Por que você deveria ler planos de governo

Tony Marlon

11/09/2020 04h00

Sou capaz de ser feliz investindo por horas na leitura de programas de governo. É o segundo momento que mais me interessa em um processo eleitoral, depois do domingo do voto. Os debates são muito importantes, mas eles têm ficado cada vez mais engessados, cada vez menos debate.

Daí que é o no plano de governo, que todas as candidaturas são obrigadas a apresentar, que deveríamos conseguir ter algum norte prático de para onde as coisas poderão ir ao escolher este ou aquela candidata. Pensando sobre o executivo, neste caso. Na prática, como bem sabemos, a teoria é outra.

Nas eleições de 2018, não me esqueço, três pessoas queridas que, diferentes de mim, estão dentro da política partidária, ao me verem entusiasmada com uma pasta cheia de anotações, pediram que eu esquecesse aquilo tudo. Que na política, o que vale é o que se faz no dia a dia, não o que se diz ou se escreve nestes planos de governo. Estranho, eu achei. E continuo achando.

Primeiro é que se eu não posso confiar num documento oficial, apresentado ao órgão que organiza e regula as eleições, o problema não está comigo em dar importância a ele, mas com quem o escreveu já com a intenção de não cumprir suas ideias ou fazer bem diferente. Isso até cabe em um nome: estelionato eleitoral. Existem movimentos para transformar essa prática em um crime de fato. A conversar.

E segundo é que se uma candidatura dedica tempo, talentos e recursos financeiros próprios para construir algo que não vai fazer, ou ao menos não guiará um trabalho, é bom que a gente desconfie que essa pessoa fará diferente disso quando for o dinheiro dos nossos impostos. Em resumo, não merece meu voto, menos minha confiança.

Obviamente, como disseram estes amigos e amigas na época, a realidade é bem mais complexa que uma folha de sulfite com um amontoado de palavras. Mas, espera-se, que este amontoado de palavras, que não é um amontoado qualquer, nos dê alguma pista para qual horizonte estamos caminhando juntas. Teoricamente, é este horizonte comum que precisaríamos analisar, avaliar e validar ou não com o voto.

Sim, eu ainda acredito numa política que apaixone e engaje as pessoas, não seus ódios.
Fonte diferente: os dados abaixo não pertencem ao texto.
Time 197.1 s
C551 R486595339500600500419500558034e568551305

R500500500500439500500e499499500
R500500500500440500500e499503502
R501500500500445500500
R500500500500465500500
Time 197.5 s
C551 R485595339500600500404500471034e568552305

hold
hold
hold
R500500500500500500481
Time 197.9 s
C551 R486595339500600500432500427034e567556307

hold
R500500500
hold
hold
Vamos a um exemplo. Na última eleição, um dos planos de governo começava dizendo que em sua promessa de futuro, e eu acredito que um plano de governo é sempre uma promessa de futuro, as escolas seriam o centro político para a superação das desigualdades. Por conta do período eleitoral não poderei nomear essa candidatura, mas sigo com o exemplo.
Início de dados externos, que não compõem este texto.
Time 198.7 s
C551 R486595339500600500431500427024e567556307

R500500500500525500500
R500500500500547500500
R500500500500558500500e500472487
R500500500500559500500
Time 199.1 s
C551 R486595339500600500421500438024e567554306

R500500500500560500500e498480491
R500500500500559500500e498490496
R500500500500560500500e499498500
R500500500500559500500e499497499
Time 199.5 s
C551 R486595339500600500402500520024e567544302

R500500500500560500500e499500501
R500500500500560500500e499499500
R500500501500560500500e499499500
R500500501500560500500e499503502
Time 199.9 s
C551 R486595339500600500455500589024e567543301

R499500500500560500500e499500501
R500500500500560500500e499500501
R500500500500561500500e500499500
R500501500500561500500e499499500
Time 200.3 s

Perceba, a educação é muito importante para mim e para muitos e muitas de nós. Inegável que sem investimento sério em uma educação libertadora, que mova as pessoas a construírem projetos de vida, e não apenas escolherem profissões ou se preparem para empregos, nunca chegaremos ao futuro que nosso país sempre se prometeu.
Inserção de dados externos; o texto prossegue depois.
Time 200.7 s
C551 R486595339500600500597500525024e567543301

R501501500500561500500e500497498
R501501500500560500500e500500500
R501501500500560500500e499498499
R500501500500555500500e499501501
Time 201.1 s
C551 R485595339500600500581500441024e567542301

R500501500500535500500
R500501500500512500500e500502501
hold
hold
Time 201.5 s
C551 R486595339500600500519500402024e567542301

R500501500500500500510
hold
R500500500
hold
Então, para mim, e todas as pessoas que acreditam nisso com a vida, ver um plano de governo cuja principal frase é que as escolas serão o centro político para a superação das desigualdades, não é apenas um amontoado de palavras num documento protocolado por uma questão burocrática. É uma visão de mundo. Isso diz muito sobre, a partir de onde, essa pessoa elabora suas ideias e projetos.

Ela deveria despertar em mim, em nós, não apenas um interesse genuíno de leitura para entender como isso se desdobrará nas outras páginas, nas outras áreas como a saúde, a economia, o esporte e o lazer. Sim, no caso que eu trouxe, se desdobrou. Essa frase, ou outra que faça sentido pra você aí do outro lado, deveria nos ajudar a diferenciar quem tem um plano realmente de quem só vai dançar conforme a música depois de ganhar.. Música, aliás, que não é nem você, nem eu, quem irá tocar. Não percamos isso de vista.

Sim, é verdade, nem todos e todas de nós tem paciência, entusiasmo e, especialmente, tempo para ler planos de governo. Não é lá uma Sessão da Tarde aos nove anos, nas férias do Natal. Mas esforçando o coração e a mente pode ser que não seja, também, um siso incômodo aos vinte e dois.

Não é apenas uma questão de hábito, cultura. Nossa vida grita outras urgências, todos os dias. Ainda mais agora. Compartilhei essa história, pois faz dois anos que li essa frase sobre a escola, em meio a tantas outras, e nunca mais esqueci dela e de tudo que veio depois. Fez sentido e me fez sentir.

A frase não me ajudou apenas a pensar o voto, me deu um jeito de caminhar pela vida.